Se qualche volta hai detto, o anche soltanto pensato una frase del genere, continua a leggere, potrebbe essere l’occasione per realizzare il tuo desiderio.
Progetto di co-housing agreste
Siamo un gruppo di persone che hanno spesso espresso questo genere di desideri e che hanno deciso che è arrivato il momento di provare a realizzarli aggregando persone che li condividono, in tutto o in parte.
Vi descrivo come abbiamo immaginato, o meglio, visualizzato il luogo.
Si tratta di un piccolo borgo “magico”, collocato in una campagna fertile e accogliente come quella della Sabina o dell’Umbria o……… di dove lo troveremo.

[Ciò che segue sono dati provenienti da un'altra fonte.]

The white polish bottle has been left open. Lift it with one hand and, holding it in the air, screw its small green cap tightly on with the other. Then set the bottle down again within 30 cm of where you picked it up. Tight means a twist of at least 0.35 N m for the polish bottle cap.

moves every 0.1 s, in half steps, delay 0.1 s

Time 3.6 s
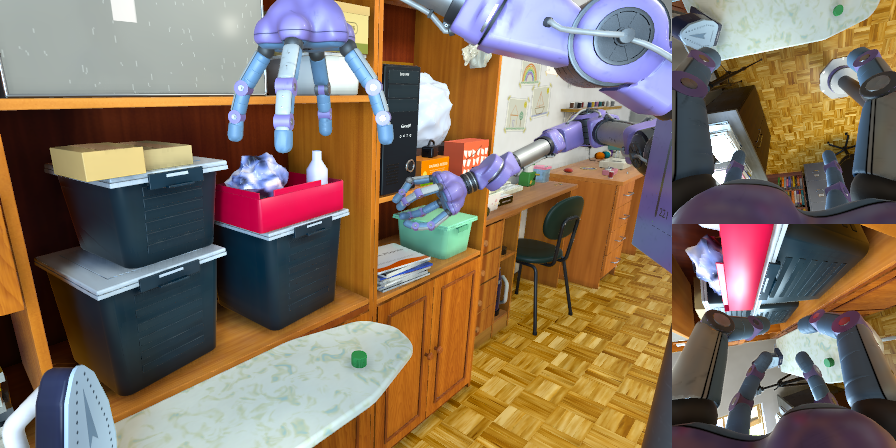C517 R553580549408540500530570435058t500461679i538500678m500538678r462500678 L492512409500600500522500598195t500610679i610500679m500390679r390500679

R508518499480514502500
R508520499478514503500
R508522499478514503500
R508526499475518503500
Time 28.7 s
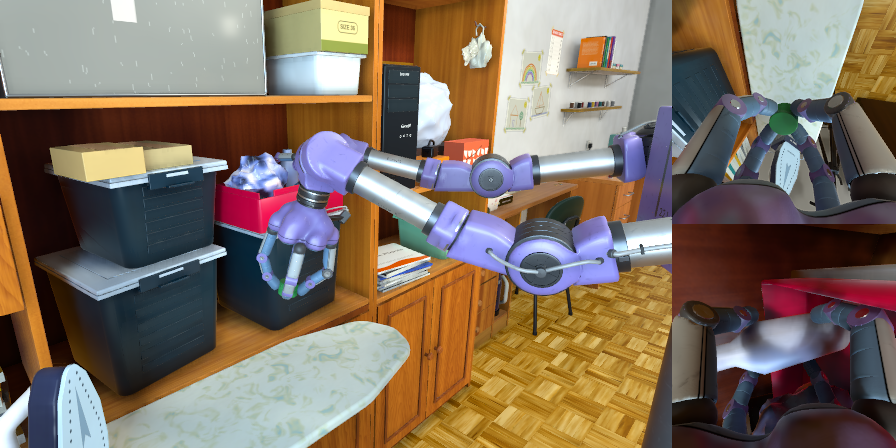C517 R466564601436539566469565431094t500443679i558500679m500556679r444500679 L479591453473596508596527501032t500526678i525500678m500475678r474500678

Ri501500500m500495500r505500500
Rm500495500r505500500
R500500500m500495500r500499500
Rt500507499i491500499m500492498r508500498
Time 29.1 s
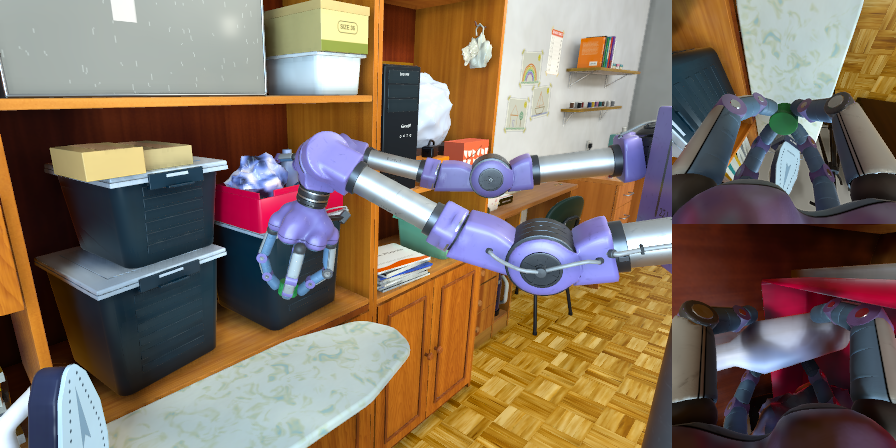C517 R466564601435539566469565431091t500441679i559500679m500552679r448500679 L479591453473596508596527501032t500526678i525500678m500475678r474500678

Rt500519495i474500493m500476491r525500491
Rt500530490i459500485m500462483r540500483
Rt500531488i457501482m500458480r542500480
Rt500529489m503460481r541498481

Il borgo è formato preferibilmente da piccole casette o da un grande casale con diversi annessi o……….da quello che troveremo. Unità abitative per single (orientativamente tra i 50 e i 60 mq), coppie (70/80 mq), famiglie (100/120 mq) costituiscono le abitazioni per ospitare orientativamente da sette a 15 persone.
I metri quadri di ciascuna unità dipenderanno dalle possibilità offerte dal luogo, dai desideri, dalle esigenze e dalle disponibilità economiche di ciascuno degli abitanti.
Per quanto ci riguarda aspiriamo a spazi personali contenuti considerato che nel Borgo c’è anche una grande cucina, un grande salotto, una biblioteca, un laboratorio per manutenzione e attività creative, una lavanderia comune. Ci sono poi alcune stanze per ospiti in cui ciascun abitante può, in accordo con gli altri, ospitare amici o parenti, se lo desidera.
L’idea è che ciascuno abbia la possibilità di vivere in compagnia e con-divisione o in autonomia e solitudine, se e quando lo desidera. Gli spazi privati sono sistemati e gestiti secondo il proprio stile, quelli comuni secondo uno stile concordato e condiviso.
L’intento che anima gli abitanti è quello di condurre un’esistenza ecosostenibile, adottando comportamenti orientati alla riduzione dell’impronta ecologica a partire dal proprio vivere quotidiano e realizzando forme di autoproduzione di alimenti, beni ed energia che vada verso la maggiore autosufficienza possibile.
Per questo c’è un orto biologico, degli alberi da frutta, un impianto per produrre energia pulita, un laboratorio fitoterapico, uno spazio per gli animali (cani, gatti, galline, ecc.) un po’ di terra su cui passeggiare, piantare fiori, prendere il sole, fare movimento.
Nell’esperienza esistenziale di molti il concetto di convivenza è spesso associato all’idea di discussioni, conflitti, limitazione della libertà individuale. Il disagio, o meglio, la paura attivata dal conflitto, che tutti sperimentiamo perché non ci è stato insegnato ad elaborarlo in modo costruttivo, ci porta a sopravvalutare gli svantaggi della convivenza e a sottovalutarne i vantaggi.
Lo spirito che anima gli abitanti del Borgo è invece quello di uscire dall’isolamento individualistico che caratterizza la vita nei contesti urbani per realizzare una forma di convivenza armoniosa e arricchente, in cui il conflitto non viene negato o evitato ma affrontato in modo da dar luogo ad un’intesa ancora più salda.
Qui le persone si prendono cura le une delle altre, condividono gioie e preoccupazioni, cooperano nelle attività, decidono tenendo conto del punto di vista e delle esigenze di ognuno, affrontano la quotidianità con leggerezza e umorismo.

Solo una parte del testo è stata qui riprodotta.